O objeto da acusação era a falta de cuidado pastoral, que colocava a Igreja em um estado de profundo sofrimento. “O ofício dos pastores encontra-se em condições miseráveis. E a causa do mal deve ser encontrada na Cúria papal [...] que provê maus pastores para seu rebanho. O que é um ofício pastoral? Suas funções são variadas, mas, em particular, envolve o dever de visitas (aos fiéis) … ” [7]. Agora, como poderia um pastor não residente prover a seu rebanho? A esta questão nem sequer o Papa podia responder. Grossateste, além disso, ensinava mais pelo exemplo do que com palavras. Anos antes, em 1232, ele havia desistido de todos seus benefícios e gratificações, exceto uma prebenda que detinha em Lincoln, algo que o tinha coberto de ridículo aos olhos dos contemporâneos. Mas ele respondeu com estas palavras sublimes que revelam a nobreza de sua alma: “Se forem mais desprezados aos olhos do mundo, então serão mais agradáveis ​​aos cidadãos do céu” [8] .
A heroica visita do Bispo inglês a Inocêncio IV – heroica tanto pela ousadia do evento quanto pela idade avançada de Grossateste – não teve nenhum efeito. O Papa dependia do sistema de comissão para manter a Cúria e para financiar as guerras intermináveis ​​contra Frederico II.
Em 1253, o Papa deu a seu sobrinho, Frederico de Lavagna, um canonicato na catedral de Lincoln. Grossateste recebeu a ordem de colocar em execução a vontade do Pontífice Romano e encontrou-se num terrível dilema. A ordem do Papa era absolutamente legal, já que ele tinha todo o direito de atribuir um canonicato e, como tal, era necessário obedecer. Mas, apesar de ser legal, a ordem era um claro “abuso de poder”, porquanto o sobrinho do papa nunca pusera os pés na terra dos anglos e, portanto, nunca exerceu seu ministério em Lincoln, para o qual, no entanto, teria recebido o benefício.
Neste caso, o Papa usou de seu cargo de Vigário de Cristo em sentido oposto àquele para o qual ele estava revestido. A resposta de Grossateste foi recusar obedecer a uma ordem que era um claro abuso de poder. O Papa naquele momento estava agindo ultra vires, ou seja, além dos limites de sua autoridade. A resistência de Grossetesta não foi pelo fato de ele desconhecer a autoridade do Papa, mas pela imensa estima e respeito que tinha por esta.
O bispo Grossateste se recusou a dar ao sobrinho do Papa o canonicato da Catedral de Lincoln e escreveu uma carta de reclamação e recusa, não para o Papa em pessoa, mas a um comissário, Mestre Inocêncio, através do qual ele recebera a ordem.

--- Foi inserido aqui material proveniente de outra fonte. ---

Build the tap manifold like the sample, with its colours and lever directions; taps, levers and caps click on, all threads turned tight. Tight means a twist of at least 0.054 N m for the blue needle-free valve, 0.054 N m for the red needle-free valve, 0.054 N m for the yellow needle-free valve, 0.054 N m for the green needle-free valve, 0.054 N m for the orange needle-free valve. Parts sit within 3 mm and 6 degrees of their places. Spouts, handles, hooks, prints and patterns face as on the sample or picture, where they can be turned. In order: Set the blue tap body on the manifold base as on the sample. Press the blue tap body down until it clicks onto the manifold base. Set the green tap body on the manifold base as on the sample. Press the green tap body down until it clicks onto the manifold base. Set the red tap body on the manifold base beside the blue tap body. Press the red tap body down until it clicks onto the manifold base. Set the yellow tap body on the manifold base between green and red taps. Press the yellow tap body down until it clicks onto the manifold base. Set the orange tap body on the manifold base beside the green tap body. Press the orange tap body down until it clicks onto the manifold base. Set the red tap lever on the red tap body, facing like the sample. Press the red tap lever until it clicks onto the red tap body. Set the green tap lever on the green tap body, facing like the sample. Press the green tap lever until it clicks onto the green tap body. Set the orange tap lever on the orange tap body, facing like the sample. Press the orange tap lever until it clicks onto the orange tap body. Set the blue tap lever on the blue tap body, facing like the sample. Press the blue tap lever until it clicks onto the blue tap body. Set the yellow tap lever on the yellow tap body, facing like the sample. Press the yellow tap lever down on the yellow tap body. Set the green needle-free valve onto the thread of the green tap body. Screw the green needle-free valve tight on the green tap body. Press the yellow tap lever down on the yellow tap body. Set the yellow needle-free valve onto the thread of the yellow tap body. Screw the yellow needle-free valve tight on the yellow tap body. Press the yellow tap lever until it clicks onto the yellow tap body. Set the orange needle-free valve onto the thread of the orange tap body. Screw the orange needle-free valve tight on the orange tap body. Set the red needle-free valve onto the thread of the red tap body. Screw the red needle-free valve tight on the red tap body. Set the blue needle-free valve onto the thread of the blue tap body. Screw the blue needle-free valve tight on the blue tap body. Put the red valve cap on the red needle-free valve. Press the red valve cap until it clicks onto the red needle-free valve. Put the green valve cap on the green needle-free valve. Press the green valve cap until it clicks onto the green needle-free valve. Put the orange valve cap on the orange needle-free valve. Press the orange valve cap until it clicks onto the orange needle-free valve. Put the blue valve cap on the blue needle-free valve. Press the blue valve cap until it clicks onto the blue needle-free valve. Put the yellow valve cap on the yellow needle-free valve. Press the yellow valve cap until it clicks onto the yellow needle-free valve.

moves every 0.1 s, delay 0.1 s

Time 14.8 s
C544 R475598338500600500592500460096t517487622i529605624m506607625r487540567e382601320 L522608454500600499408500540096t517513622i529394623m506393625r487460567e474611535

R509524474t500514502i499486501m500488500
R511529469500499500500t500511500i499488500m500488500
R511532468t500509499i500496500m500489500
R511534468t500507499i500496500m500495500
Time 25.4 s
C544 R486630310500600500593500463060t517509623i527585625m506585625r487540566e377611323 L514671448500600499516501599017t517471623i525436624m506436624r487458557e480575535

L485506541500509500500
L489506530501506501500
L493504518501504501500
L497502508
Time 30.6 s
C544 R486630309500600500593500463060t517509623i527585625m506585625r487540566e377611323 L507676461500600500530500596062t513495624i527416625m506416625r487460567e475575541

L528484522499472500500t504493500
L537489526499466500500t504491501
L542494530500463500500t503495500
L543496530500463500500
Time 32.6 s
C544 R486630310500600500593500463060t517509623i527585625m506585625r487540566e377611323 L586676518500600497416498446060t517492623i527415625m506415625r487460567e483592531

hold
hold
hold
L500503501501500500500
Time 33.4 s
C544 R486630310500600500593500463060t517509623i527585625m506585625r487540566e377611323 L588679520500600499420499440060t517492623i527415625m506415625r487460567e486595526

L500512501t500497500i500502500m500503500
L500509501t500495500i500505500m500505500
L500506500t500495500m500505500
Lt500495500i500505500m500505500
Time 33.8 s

Eis o que ele afirma: “Nenhum fiel sujeito à Santa Sé, nenhum homem que não está excluído pelo cisma do Corpo de Cristo e da Sé Apostólica, pode obedecer a determinações, regras ou outras ordens desse tipo, mesmo que elas viessem do mais alto coro de Anjos. Ele deve rejeitá-las e rejeitá-las com toda a sua força. Pela obediência que me liga e pelo amor que tenho à Santa Sé no Corpo de Cristo, como filho obediente eu desobedeço, contradigo e rebelo-me. Não se pode fazer nada contra mim, porque cada palavra minha e cada ação minha não é uma rebelião, mas um ato de honra filial devido ao pai e à mãe por meio do mandamento de Deus. Como eu disse, a Sé Apostólica em sua santidade não pode destruir, mas somente construir. Esta é a plenitudo potestatis: deve fazer tudo para a edificação. Agora, essas chamadas “comissões” não constroem, mas destroem. Elas não podem ser obra da Sé Apostólica, porquanto são ditadas “pela carne e pelo sangue”, que não possuem o reino de Deus, e nem do Pai que está nos céus ” [9].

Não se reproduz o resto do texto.